Russia is sounding supportive of Iran – they don’t want their trade and investments disrupted. Russia holds the key to the EU energy supply. Iran continues to make negotiation noises about its nuclear enrichment program – treading a very clever fine line. From what’s coming out of the Israhelli media, one can tell easily how much Netanyahu and his neozionists really want to whack Iran. The thing is, Iran haven’t invaded anyone for a couple of hundred years – unlike the Israhellis who are constantly whacking their neighbours. And the apartheid land thief zealots continue and will continue to reap what they sow until they compensate those they have dispossessed, whose fury foments with the ongoing crimes perpetrated upon them by the unrestrained Israhellis. Given the comparative lack of support amongst Democrat voters for Israhell, the Zionista will be pulling out all stops to keep the Bushista in power.
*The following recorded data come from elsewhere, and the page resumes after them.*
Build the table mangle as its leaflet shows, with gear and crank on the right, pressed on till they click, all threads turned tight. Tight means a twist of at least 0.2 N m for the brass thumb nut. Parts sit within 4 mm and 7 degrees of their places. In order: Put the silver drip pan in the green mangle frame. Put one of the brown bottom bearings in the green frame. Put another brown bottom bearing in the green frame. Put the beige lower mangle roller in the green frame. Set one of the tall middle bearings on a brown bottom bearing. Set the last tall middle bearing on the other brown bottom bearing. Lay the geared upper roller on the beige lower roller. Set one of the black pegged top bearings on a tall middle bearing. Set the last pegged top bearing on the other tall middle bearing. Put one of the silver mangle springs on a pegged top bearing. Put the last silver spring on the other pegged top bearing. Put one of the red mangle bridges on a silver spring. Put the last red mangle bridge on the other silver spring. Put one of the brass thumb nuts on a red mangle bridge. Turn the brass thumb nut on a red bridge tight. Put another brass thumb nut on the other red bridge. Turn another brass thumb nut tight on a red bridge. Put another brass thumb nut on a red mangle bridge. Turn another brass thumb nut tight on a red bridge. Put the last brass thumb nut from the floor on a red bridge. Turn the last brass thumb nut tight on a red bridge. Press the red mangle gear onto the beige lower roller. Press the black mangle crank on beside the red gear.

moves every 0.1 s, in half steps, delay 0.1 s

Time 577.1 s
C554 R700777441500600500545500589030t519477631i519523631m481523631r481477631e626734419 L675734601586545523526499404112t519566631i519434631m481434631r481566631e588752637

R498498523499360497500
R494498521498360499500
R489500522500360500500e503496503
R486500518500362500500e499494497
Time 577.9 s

Bush continues to mouth ‘we are staying the course’ in Iraq as the civil war there rages. He denies the findings of John Hopkins Uni (a very conservative establishment) on the astronomical number of Iraqi civilian deaths resultant from the illegal invasion by the Coalition of the Killing.

Would an attack of Iran take the heat off Bush’s Iraq failure, or will an artificially high DOW and vacuous noises from Bernanke keep the US consumers placated sufficiently for a Bush success in the Congressionals? or will unaccountable Diebold do the job if all else fails?

Will the US neocons aka the PPT in collusion with the Bush buddies, the Saudis, further depress the POO prior to the elections to keep inflating the DOW and deflating the POG? The Bundesbank reveals they were cajoled recently by the Central Banks to flog gold but they resisted. Good on them.